3. Article 5 Transparency of remuneration policies in relation to the integration of sustainability risks

Within the meaning of SFDR, the concept of sustainability risk refers to an environmental, social or governance event or condition that, if it occurs, could cause an actual or a potential material negative impact on the value of the investment – namely, the impact of the world on the value of the portfolio companies.

Sustainability risks are duly integrated and taken into account within the Company’s processes, systems and internal controls in line with the requirements of the Delegated Regulation. The Senior Management is responsible for the integration of sustainability risks in the Company’s activities as provided for under Article 60 of the Delegated Regulation.

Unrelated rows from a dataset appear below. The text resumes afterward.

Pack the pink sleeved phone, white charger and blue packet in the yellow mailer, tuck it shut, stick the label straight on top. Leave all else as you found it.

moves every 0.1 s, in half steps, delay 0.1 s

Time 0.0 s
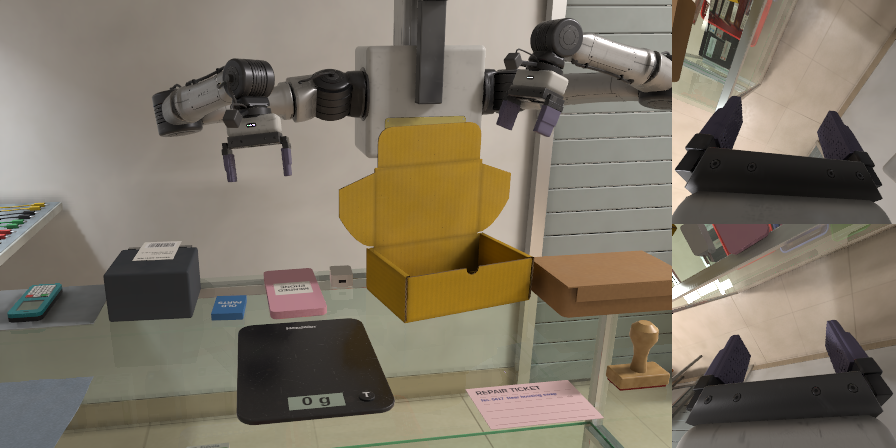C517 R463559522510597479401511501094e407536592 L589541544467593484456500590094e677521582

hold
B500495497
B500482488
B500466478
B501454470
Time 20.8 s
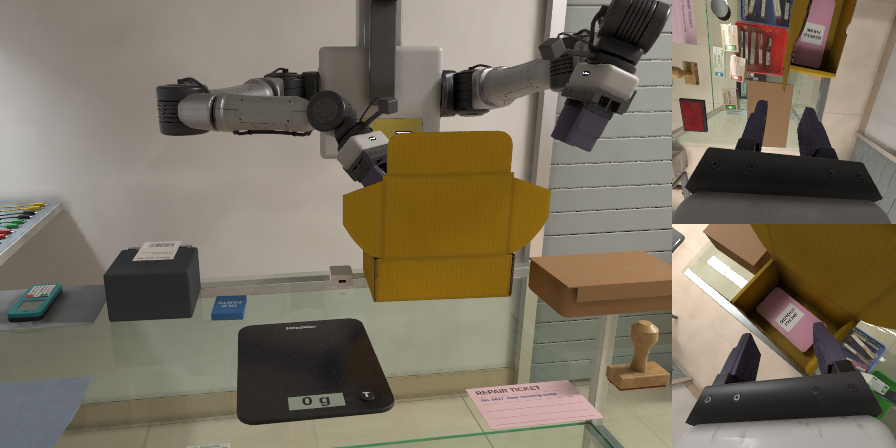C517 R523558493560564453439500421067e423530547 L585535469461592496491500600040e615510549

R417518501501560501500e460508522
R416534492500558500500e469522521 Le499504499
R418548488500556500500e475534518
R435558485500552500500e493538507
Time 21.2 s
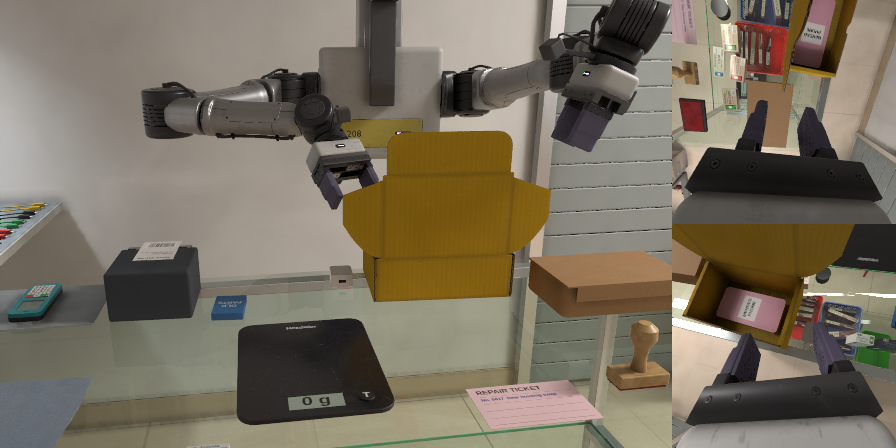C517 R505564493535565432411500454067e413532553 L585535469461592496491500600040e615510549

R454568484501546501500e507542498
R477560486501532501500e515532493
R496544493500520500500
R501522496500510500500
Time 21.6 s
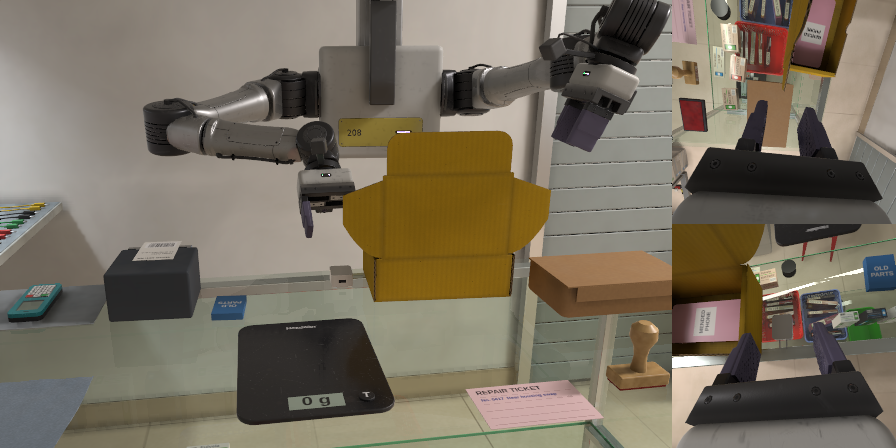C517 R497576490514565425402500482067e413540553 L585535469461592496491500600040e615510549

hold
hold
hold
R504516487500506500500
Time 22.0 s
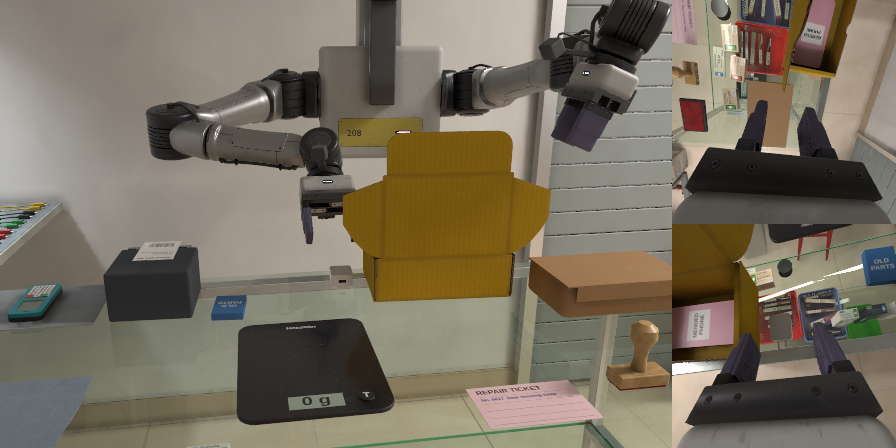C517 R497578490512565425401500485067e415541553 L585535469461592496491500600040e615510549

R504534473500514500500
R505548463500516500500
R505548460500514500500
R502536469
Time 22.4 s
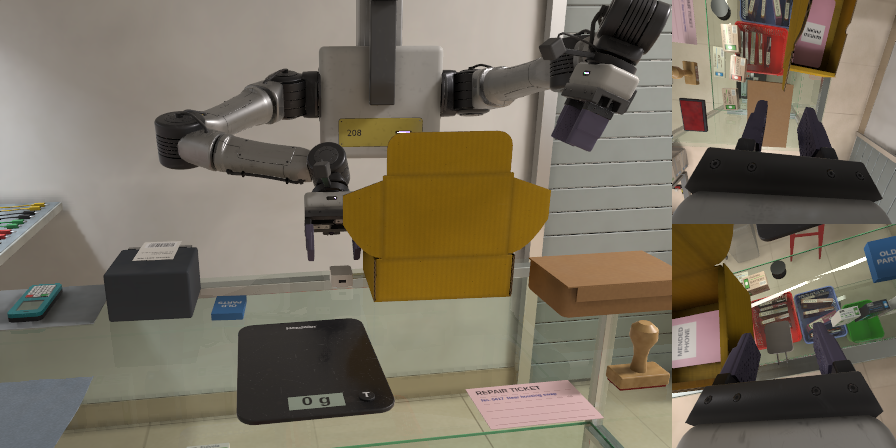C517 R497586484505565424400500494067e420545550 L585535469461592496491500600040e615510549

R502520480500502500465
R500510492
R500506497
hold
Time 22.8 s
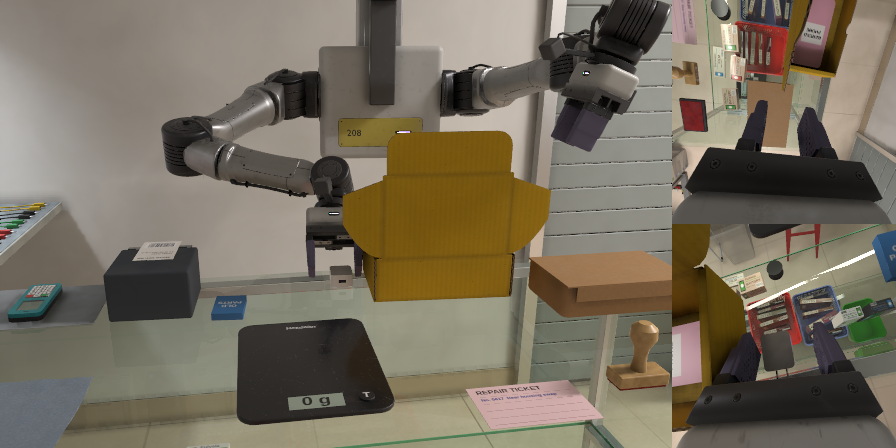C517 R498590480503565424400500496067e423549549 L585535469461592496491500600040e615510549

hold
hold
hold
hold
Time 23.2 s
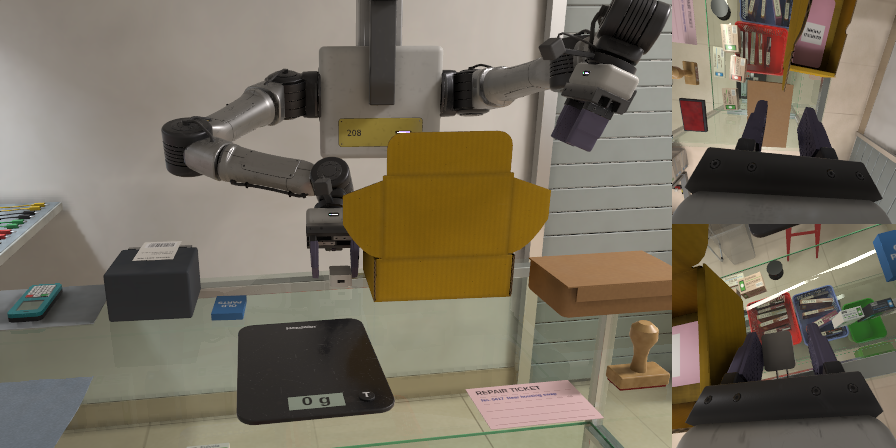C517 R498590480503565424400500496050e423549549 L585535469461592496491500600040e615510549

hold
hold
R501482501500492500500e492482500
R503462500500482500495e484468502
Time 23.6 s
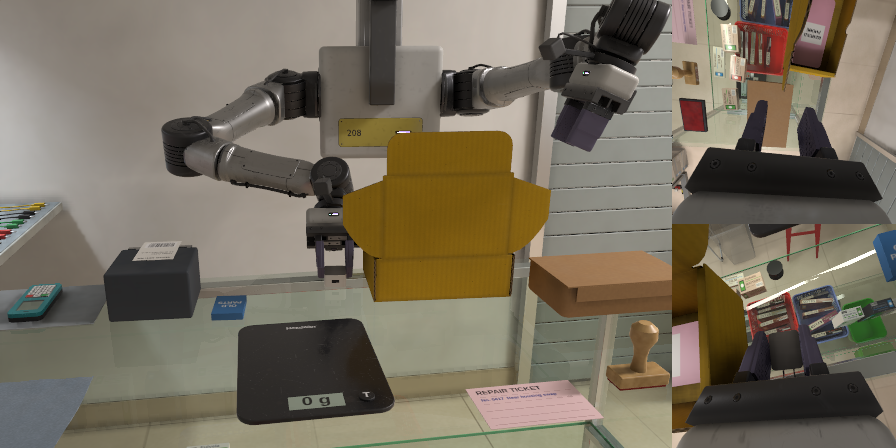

Pursuant to Article 5 of SFDR, the Company shall include in its remuneration policy information on how such policy is consistent with the integration of sustainability risks :

  • The Policy aims to (i) promote sound, efficient, appropriate and effective risk management with respect to all types of risks (including sustainability risks) so as to ensure that the structure of the remuneration does not encourage excessive risk-taking with respect to risks such as sustainability risks and to (ii) link the remuneration to risk-adjusted performance ;
     

  • Within the framework of the appraisal process, the assessment of the individual performance of the relevant staff member includes qualitative criteria related, amongst others, to (i) the consideration of sustainability risks in the performance of their duties and notably in the context of the investment decision-making process (when relevant in view of their respective tasks and role) as well as to (ii) their implementation of and compliance with Smile Invest sustainability policy. Particular attention is given to whether the staff member promotes sustainability, thereby reducing sustainability risks for the Company and contributing to the Company’s related sustainability strategy ;
     

  • Bonuses may be withheld in the event of evidence of misbehaviour or serious error by the staff member such as the breach of rules related to the consideration of sustainability risks (e.g. in the due diligence process related to investment opportunities) ;
     

  • When identifying the types of conflicts of interest that may arise in the course of managing an AIF (in relation to the remuneration of the staff as the case may be), the Company includes the types of conflicts of interest that may arise as a result of the integration of sustainability risks in its processes, systems and internal controls.